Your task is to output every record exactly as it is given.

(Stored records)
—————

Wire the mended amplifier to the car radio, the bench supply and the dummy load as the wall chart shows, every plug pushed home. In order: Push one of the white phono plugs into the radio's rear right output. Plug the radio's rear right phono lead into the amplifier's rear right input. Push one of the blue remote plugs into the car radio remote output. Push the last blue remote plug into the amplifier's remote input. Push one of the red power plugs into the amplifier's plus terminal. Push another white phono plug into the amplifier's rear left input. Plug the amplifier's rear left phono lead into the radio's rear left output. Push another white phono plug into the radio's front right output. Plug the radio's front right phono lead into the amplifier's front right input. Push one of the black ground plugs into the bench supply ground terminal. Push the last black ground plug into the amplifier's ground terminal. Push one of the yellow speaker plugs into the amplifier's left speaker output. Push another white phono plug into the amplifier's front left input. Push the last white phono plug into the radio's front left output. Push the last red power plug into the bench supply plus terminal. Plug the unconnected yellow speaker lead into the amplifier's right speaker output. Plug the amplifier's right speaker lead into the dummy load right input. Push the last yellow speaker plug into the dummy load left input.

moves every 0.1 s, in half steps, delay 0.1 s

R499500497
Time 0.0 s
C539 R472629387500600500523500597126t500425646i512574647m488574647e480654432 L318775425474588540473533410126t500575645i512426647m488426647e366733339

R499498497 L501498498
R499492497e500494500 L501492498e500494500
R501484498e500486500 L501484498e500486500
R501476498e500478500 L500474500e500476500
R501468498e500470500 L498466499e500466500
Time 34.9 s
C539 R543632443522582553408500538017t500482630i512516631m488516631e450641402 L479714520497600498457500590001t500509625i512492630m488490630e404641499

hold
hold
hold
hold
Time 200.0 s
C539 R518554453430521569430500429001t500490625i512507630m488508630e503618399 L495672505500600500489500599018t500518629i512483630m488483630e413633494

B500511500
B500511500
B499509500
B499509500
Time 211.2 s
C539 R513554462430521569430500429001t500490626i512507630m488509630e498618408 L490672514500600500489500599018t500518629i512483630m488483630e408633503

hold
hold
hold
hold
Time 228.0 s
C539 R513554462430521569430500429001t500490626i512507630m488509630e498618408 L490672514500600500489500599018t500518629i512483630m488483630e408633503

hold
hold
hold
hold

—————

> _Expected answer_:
Wire the mended amplifier to the car radio, the bench supply and the dummy load as the wall chart shows, every plug pushed home. In order: Push one of the white phono plugs into the radio's rear right output. Plug the radio's rear right phono lead into the amplifier's rear right input. Push one of the blue remote plugs into the car radio remote output. Push the last blue remote plug into the amplifier's remote input. Push one of the red power plugs into the amplifier's plus terminal. Push another white phono plug into the amplifier's rear left input. Plug the amplifier's rear left phono lead into the radio's rear left output. Push another white phono plug into the radio's front right output. Plug the radio's front right phono lead into the amplifier's front right input. Push one of the black ground plugs into the bench supply ground terminal. Push the last black ground plug into the amplifier's ground terminal. Push one of the yellow speaker plugs into the amplifier's left speaker output. Push another white phono plug into the amplifier's front left input. Push the last white phono plug into the radio's front left output. Push the last red power plug into the bench supply plus terminal. Plug the unconnected yellow speaker lead into the amplifier's right speaker output. Plug the amplifier's right speaker lead into the dummy load right input. Push the last yellow speaker plug into the dummy load left input.

moves every 0.1 s, in half steps, delay 0.1 s

R499500497
Time 0.0 s
C539 R472629387500600500523500597126t500425646i512574647m488574647e480654432 L318775425474588540473533410126t500575645i512426647m488426647e366733339

R499498497 L501498498
R499492497e500494500 L501492498e500494500
R501484498e500486500 L501484498e500486500
R501476498e500478500 L500474500e500476500
R501468498e500470500 L498466499e500466500
Time 34.9 s
C539 R543632443522582553408500538017t500482630i512516631m488516631e450641402 L479714520497600498457500590001t500509625i512492630m488490630e404641499

hold
hold
hold
hold
Time 200.0 s
C539 R518554453430521569430500429001t500490625i512507630m488508630e503618399 L495672505500600500489500599018t500518629i512483630m488483630e413633494

B500511500
B500511500
B499509500
B499509500
Time 211.2 s
C539 R513554462430521569430500429001t500490626i512507630m488509630e498618408 L490672514500600500489500599018t500518629i512483630m488483630e408633503

hold
hold
hold
hold
Time 228.0 s
C539 R513554462430521569430500429001t500490626i512507630m488509630e498618408 L490672514500600500489500599018t500518629i512483630m488483630e408633503

hold
hold
hold
hold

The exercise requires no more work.